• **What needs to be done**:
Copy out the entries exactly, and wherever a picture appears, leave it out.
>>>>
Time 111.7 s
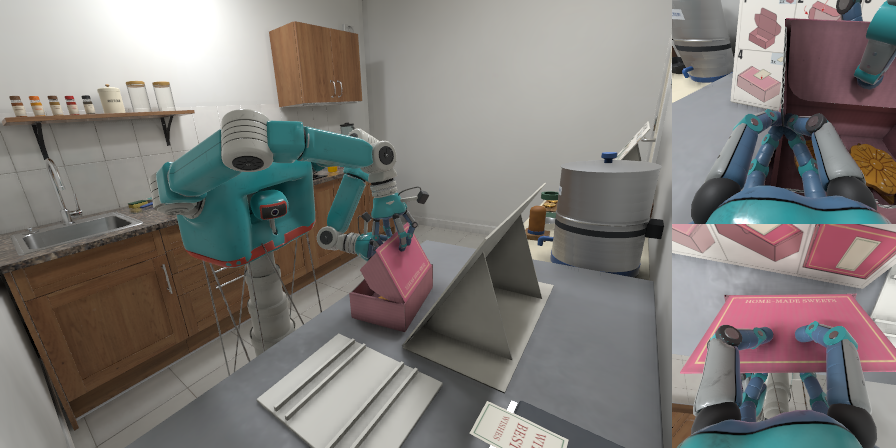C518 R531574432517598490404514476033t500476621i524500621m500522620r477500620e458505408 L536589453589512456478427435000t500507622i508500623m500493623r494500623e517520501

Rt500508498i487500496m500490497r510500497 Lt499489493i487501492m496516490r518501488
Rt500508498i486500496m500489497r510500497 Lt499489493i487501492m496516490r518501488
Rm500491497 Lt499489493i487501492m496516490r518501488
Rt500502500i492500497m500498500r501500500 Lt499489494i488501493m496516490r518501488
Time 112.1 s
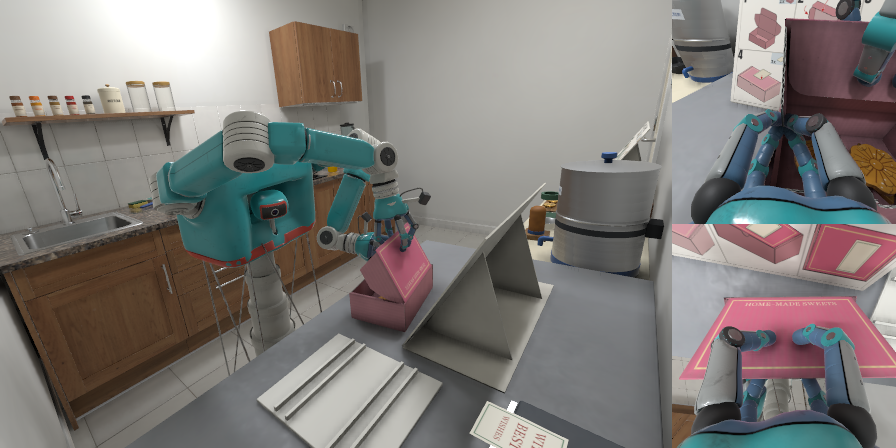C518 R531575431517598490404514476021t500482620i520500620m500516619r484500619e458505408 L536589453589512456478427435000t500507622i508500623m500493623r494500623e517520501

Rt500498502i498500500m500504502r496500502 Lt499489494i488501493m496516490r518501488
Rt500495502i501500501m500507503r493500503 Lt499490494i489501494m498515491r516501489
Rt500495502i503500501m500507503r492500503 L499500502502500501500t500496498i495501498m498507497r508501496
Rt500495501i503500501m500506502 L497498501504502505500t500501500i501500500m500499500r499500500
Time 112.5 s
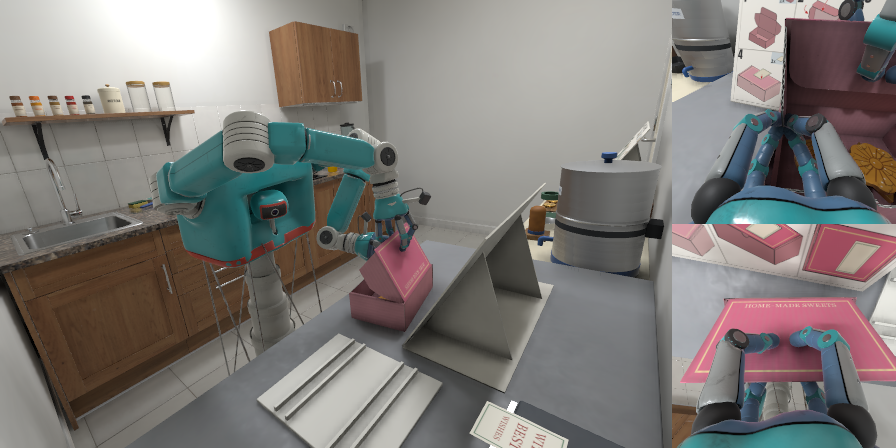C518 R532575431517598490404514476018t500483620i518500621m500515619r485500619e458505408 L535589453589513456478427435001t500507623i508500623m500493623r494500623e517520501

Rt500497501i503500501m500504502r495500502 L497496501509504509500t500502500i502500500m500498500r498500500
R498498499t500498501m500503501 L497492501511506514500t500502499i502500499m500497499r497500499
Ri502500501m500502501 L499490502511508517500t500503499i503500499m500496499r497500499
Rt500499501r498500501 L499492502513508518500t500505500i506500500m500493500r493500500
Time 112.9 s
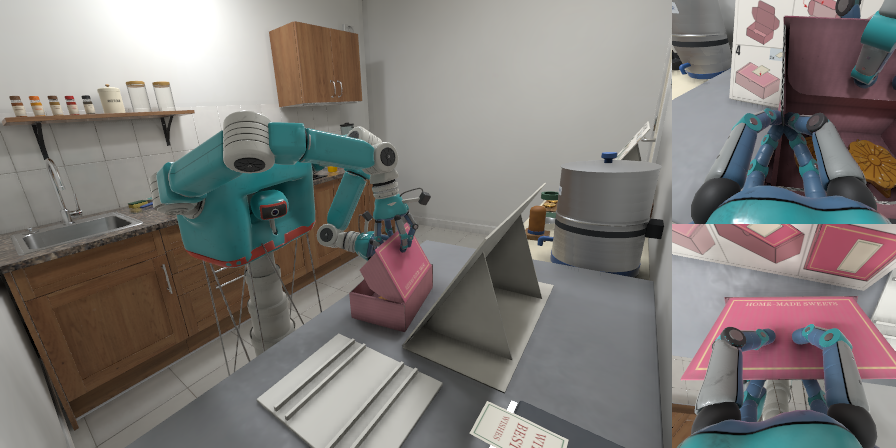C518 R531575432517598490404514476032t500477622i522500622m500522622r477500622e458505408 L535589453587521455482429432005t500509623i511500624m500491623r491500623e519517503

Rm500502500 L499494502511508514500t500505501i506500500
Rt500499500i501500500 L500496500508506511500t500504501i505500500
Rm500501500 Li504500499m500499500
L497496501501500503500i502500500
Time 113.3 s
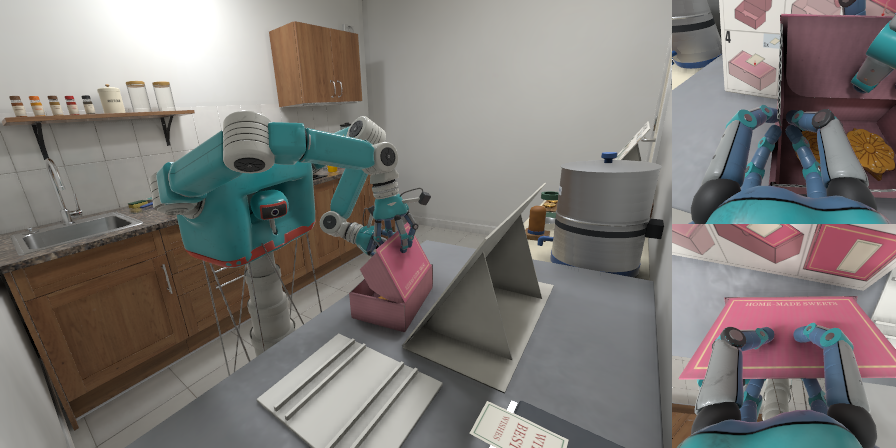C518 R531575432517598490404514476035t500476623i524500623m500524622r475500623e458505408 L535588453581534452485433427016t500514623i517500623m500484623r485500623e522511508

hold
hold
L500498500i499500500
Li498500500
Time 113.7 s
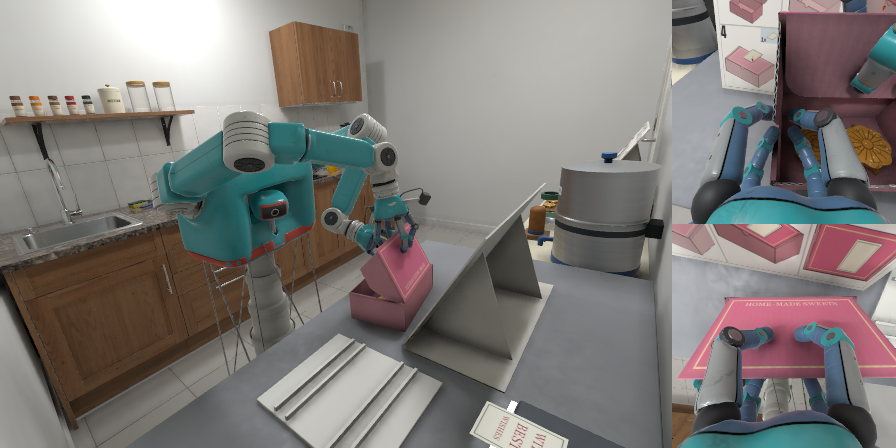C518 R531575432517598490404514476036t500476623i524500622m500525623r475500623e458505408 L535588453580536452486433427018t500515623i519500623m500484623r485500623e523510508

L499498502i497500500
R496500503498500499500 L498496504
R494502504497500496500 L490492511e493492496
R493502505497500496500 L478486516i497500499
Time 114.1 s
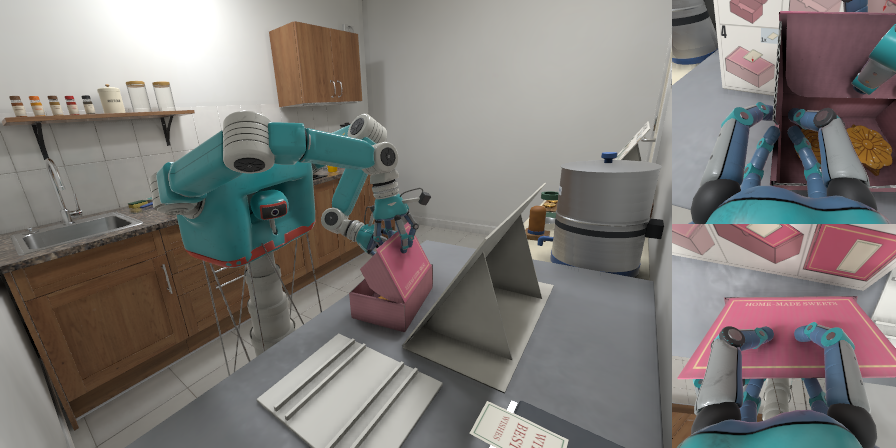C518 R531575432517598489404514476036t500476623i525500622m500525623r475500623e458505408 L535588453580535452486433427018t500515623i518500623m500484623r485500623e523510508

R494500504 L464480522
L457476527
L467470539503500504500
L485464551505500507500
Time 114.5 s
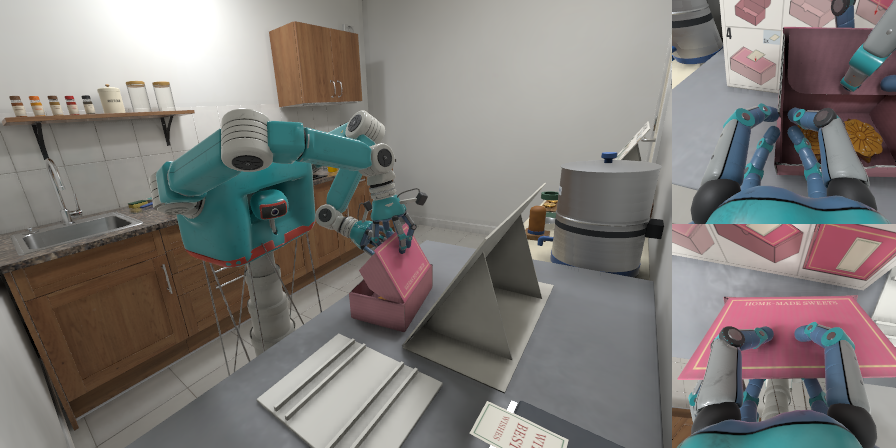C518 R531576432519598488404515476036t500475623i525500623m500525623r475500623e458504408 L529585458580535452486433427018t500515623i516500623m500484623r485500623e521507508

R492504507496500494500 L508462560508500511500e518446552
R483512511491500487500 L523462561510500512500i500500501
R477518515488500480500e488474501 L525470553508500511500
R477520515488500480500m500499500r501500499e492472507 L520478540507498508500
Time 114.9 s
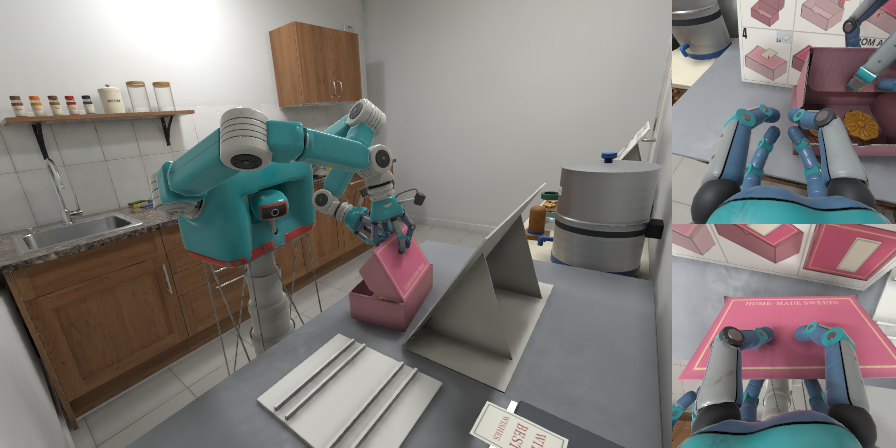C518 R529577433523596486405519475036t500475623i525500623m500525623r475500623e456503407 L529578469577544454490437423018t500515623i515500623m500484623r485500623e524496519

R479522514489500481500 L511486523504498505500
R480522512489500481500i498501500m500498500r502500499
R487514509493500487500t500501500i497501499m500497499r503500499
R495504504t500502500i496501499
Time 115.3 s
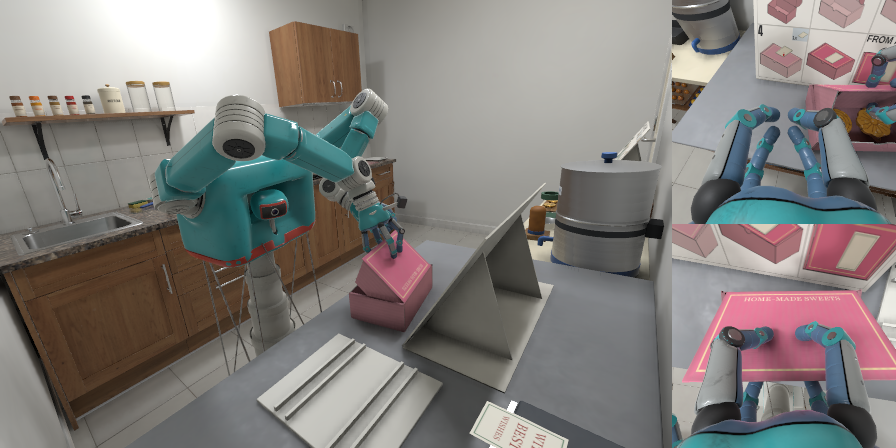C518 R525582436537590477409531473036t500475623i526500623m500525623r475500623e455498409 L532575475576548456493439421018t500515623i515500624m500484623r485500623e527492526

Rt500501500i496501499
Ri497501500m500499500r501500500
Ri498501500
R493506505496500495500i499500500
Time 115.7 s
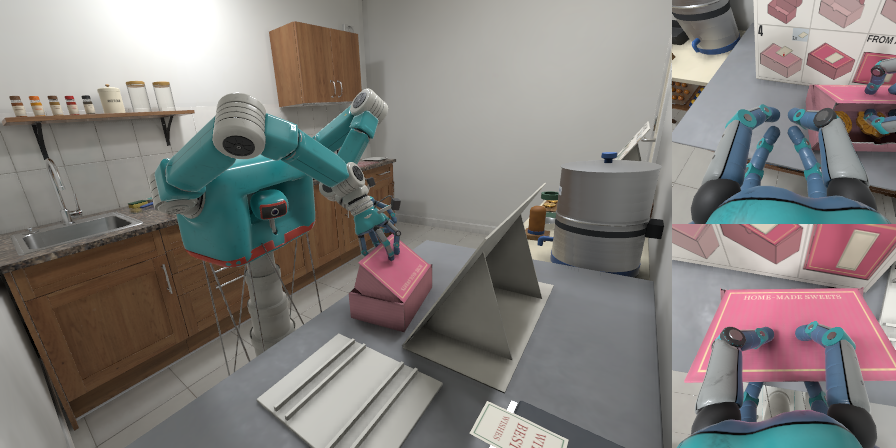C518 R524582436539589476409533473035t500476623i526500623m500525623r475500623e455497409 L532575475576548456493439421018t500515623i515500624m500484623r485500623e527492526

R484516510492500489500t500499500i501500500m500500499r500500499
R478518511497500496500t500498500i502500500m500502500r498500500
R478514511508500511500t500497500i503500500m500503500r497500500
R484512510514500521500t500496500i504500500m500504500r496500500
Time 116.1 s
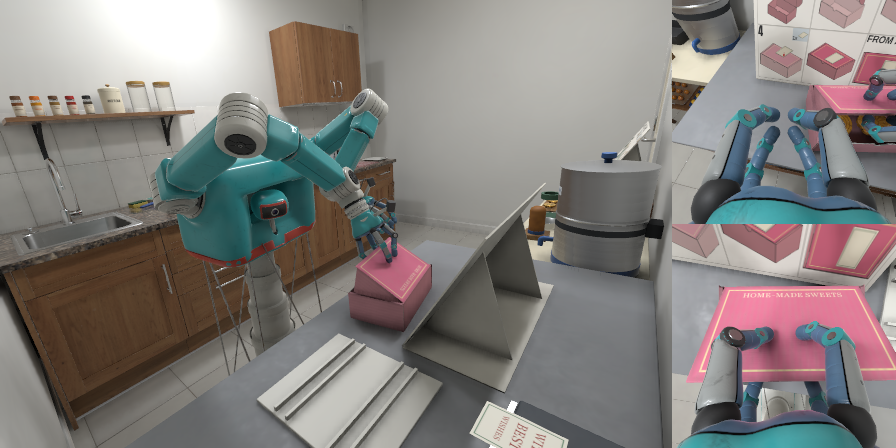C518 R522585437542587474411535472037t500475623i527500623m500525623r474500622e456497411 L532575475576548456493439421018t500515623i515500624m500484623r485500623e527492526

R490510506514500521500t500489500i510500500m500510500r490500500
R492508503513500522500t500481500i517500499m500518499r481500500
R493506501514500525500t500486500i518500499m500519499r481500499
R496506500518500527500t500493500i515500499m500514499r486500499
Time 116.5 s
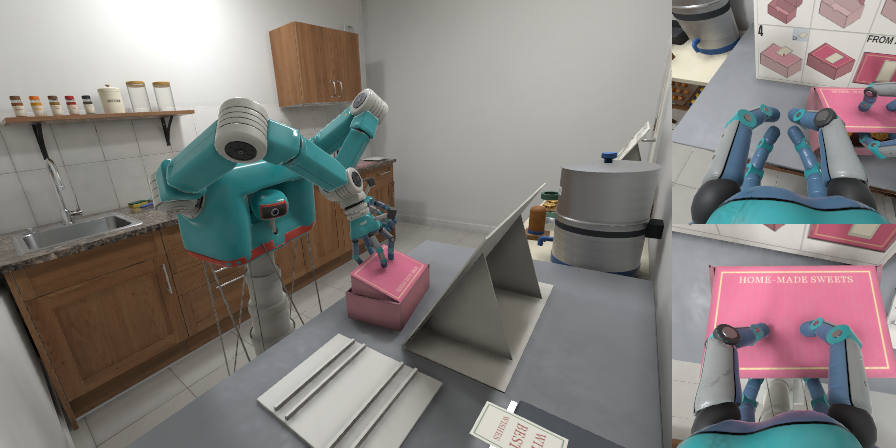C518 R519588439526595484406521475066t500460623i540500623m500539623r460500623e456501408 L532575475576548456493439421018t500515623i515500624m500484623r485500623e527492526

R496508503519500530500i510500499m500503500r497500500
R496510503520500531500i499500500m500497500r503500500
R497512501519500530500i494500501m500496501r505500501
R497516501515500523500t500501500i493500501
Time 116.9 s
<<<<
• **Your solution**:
Time 111.7 s
C518 R531574432517598490404514476033t500476621i524500621m500522620r477500620e458505408 L536589453589512456478427435000t500507622i508500623m500493623r494500623e517520501

Rt500508498i487500496m500490497r510500497 Lt499489493i487501492m496516490r518501488
Rt500508498i486500496m500489497r510500497 Lt499489493i487501492m496516490r518501488
Rm500491497 Lt499489493i487501492m496516490r518501488
Rt500502500i492500497m500498500r501500500 Lt499489494i488501493m496516490r518501488
Time 112.1 s
C518 R531575431517598490404514476021t500482620i520500620m500516619r484500619e458505408 L536589453589512456478427435000t500507622i508500623m500493623r494500623e517520501

Rt500498502i498500500m500504502r496500502 Lt499489494i488501493m496516490r518501488
Rt500495502i501500501m500507503r493500503 Lt499490494i489501494m498515491r516501489
Rt500495502i503500501m500507503r492500503 L499500502502500501500t500496498i495501498m498507497r508501496
Rt500495501i503500501m500506502 L497498501504502505500t500501500i501500500m500499500r499500500
Time 112.5 s
C518 R532575431517598490404514476018t500483620i518500621m500515619r485500619e458505408 L535589453589513456478427435001t500507623i508500623m500493623r494500623e517520501

Rt500497501i503500501m500504502r495500502 L497496501509504509500t500502500i502500500m500498500r498500500
R498498499t500498501m500503501 L497492501511506514500t500502499i502500499m500497499r497500499
Ri502500501m500502501 L499490502511508517500t500503499i503500499m500496499r497500499
Rt500499501r498500501 L499492502513508518500t500505500i506500500m500493500r493500500
Time 112.9 s
C518 R531575432517598490404514476032t500477622i522500622m500522622r477500622e458505408 L535589453587521455482429432005t500509623i511500624m500491623r491500623e519517503

Rm500502500 L499494502511508514500t500505501i506500500
Rt500499500i501500500 L500496500508506511500t500504501i505500500
Rm500501500 Li504500499m500499500
L497496501501500503500i502500500
Time 113.3 s
C518 R531575432517598490404514476035t500476623i524500623m500524622r475500623e458505408 L535588453581534452485433427016t500514623i517500623m500484623r485500623e522511508

hold
hold
L500498500i499500500
Li498500500
Time 113.7 s
C518 R531575432517598490404514476036t500476623i524500622m500525623r475500623e458505408 L535588453580536452486433427018t500515623i519500623m500484623r485500623e523510508

L499498502i497500500
R496500503498500499500 L498496504
R494502504497500496500 L490492511e493492496
R493502505497500496500 L478486516i497500499
Time 114.1 s
C518 R531575432517598489404514476036t500476623i525500622m500525623r475500623e458505408 L535588453580535452486433427018t500515623i518500623m500484623r485500623e523510508

R494500504 L464480522
L457476527
L467470539503500504500
L485464551505500507500
Time 114.5 s
C518 R531576432519598488404515476036t500475623i525500623m500525623r475500623e458504408 L529585458580535452486433427018t500515623i516500623m500484623r485500623e521507508

R492504507496500494500 L508462560508500511500e518446552
R483512511491500487500 L523462561510500512500i500500501
R477518515488500480500e488474501 L525470553508500511500
R477520515488500480500m500499500r501500499e492472507 L520478540507498508500
Time 114.9 s
C518 R529577433523596486405519475036t500475623i525500623m500525623r475500623e456503407 L529578469577544454490437423018t500515623i515500623m500484623r485500623e524496519

R479522514489500481500 L511486523504498505500
R480522512489500481500i498501500m500498500r502500499
R487514509493500487500t500501500i497501499m500497499r503500499
R495504504t500502500i496501499
Time 115.3 s
C518 R525582436537590477409531473036t500475623i526500623m500525623r475500623e455498409 L532575475576548456493439421018t500515623i515500624m500484623r485500623e527492526

Rt500501500i496501499
Ri497501500m500499500r501500500
Ri498501500
R493506505496500495500i499500500
Time 115.7 s
C518 R524582436539589476409533473035t500476623i526500623m500525623r475500623e455497409 L532575475576548456493439421018t500515623i515500624m500484623r485500623e527492526

R484516510492500489500t500499500i501500500m500500499r500500499
R478518511497500496500t500498500i502500500m500502500r498500500
R478514511508500511500t500497500i503500500m500503500r497500500
R484512510514500521500t500496500i504500500m500504500r496500500
Time 116.1 s
C518 R522585437542587474411535472037t500475623i527500623m500525623r474500622e456497411 L532575475576548456493439421018t500515623i515500624m500484623r485500623e527492526

R490510506514500521500t500489500i510500500m500510500r490500500
R492508503513500522500t500481500i517500499m500518499r481500500
R493506501514500525500t500486500i518500499m500519499r481500499
R496506500518500527500t500493500i515500499m500514499r486500499
Time 116.5 s
C518 R519588439526595484406521475066t500460623i540500623m500539623r460500623e456501408 L532575475576548456493439421018t500515623i515500624m500484623r485500623e527492526

R496508503519500530500i510500499m500503500r497500500
R496510503520500531500i499500500m500497500r503500500
R497512501519500530500i494500501m500496501r505500501
R497516501515500523500t500501500i493500501
Time 116.9 s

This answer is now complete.